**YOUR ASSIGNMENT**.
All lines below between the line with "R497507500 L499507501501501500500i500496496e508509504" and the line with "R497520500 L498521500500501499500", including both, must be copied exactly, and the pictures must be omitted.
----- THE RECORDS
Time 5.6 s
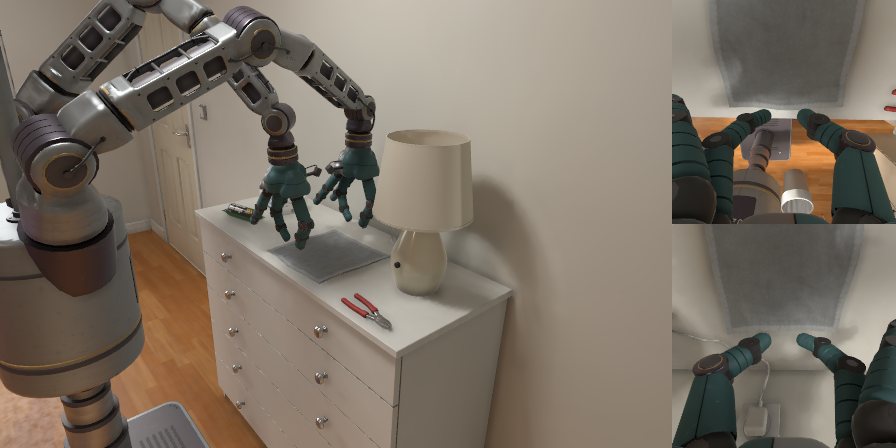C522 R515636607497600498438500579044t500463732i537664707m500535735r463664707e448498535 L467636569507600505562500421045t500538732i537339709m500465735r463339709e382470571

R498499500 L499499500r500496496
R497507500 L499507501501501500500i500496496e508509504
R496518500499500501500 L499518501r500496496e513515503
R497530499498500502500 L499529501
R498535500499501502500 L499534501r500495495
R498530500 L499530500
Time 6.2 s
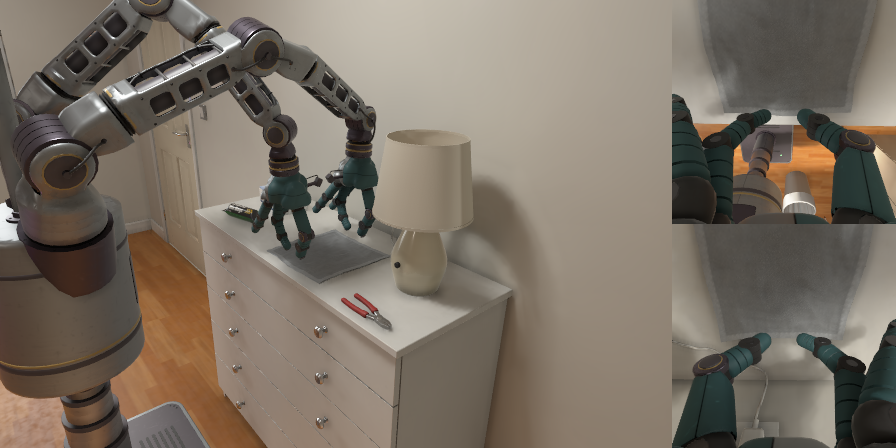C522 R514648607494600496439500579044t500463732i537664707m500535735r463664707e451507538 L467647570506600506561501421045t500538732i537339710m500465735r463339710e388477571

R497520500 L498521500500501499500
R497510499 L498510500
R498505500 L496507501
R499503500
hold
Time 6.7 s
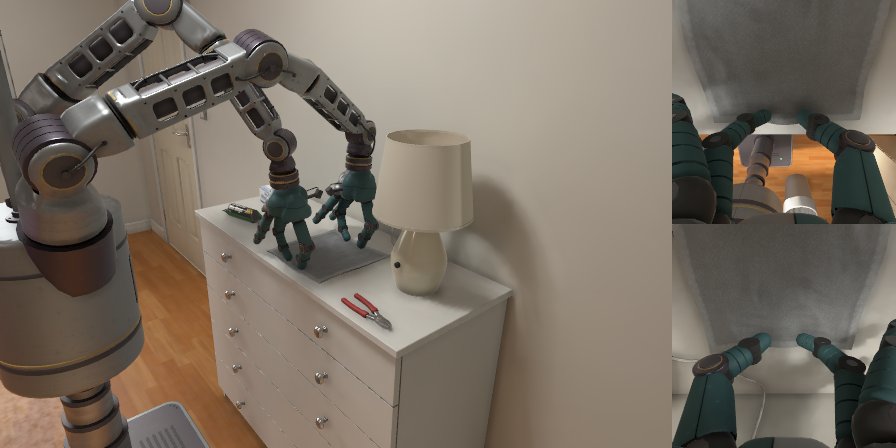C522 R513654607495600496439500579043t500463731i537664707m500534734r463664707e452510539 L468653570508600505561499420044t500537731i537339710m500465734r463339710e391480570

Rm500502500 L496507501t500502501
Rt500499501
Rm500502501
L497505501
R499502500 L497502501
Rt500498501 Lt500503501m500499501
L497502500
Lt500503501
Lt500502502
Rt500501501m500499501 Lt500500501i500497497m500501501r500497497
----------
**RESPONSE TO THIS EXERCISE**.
R497507500 L499507501501501500500i500496496e508509504
R496518500499500501500 L499518501r500496496e513515503
R497530499498500502500 L499529501
R498535500499501502500 L499534501r500495495
R498530500 L499530500
Time 6.2 s
C522 R514648607494600496439500579044t500463732i537664707m500535735r463664707e451507538 L467647570506600506561501421045t500538732i537339710m500465735r463339710e388477571

R497520500 L498521500500501499500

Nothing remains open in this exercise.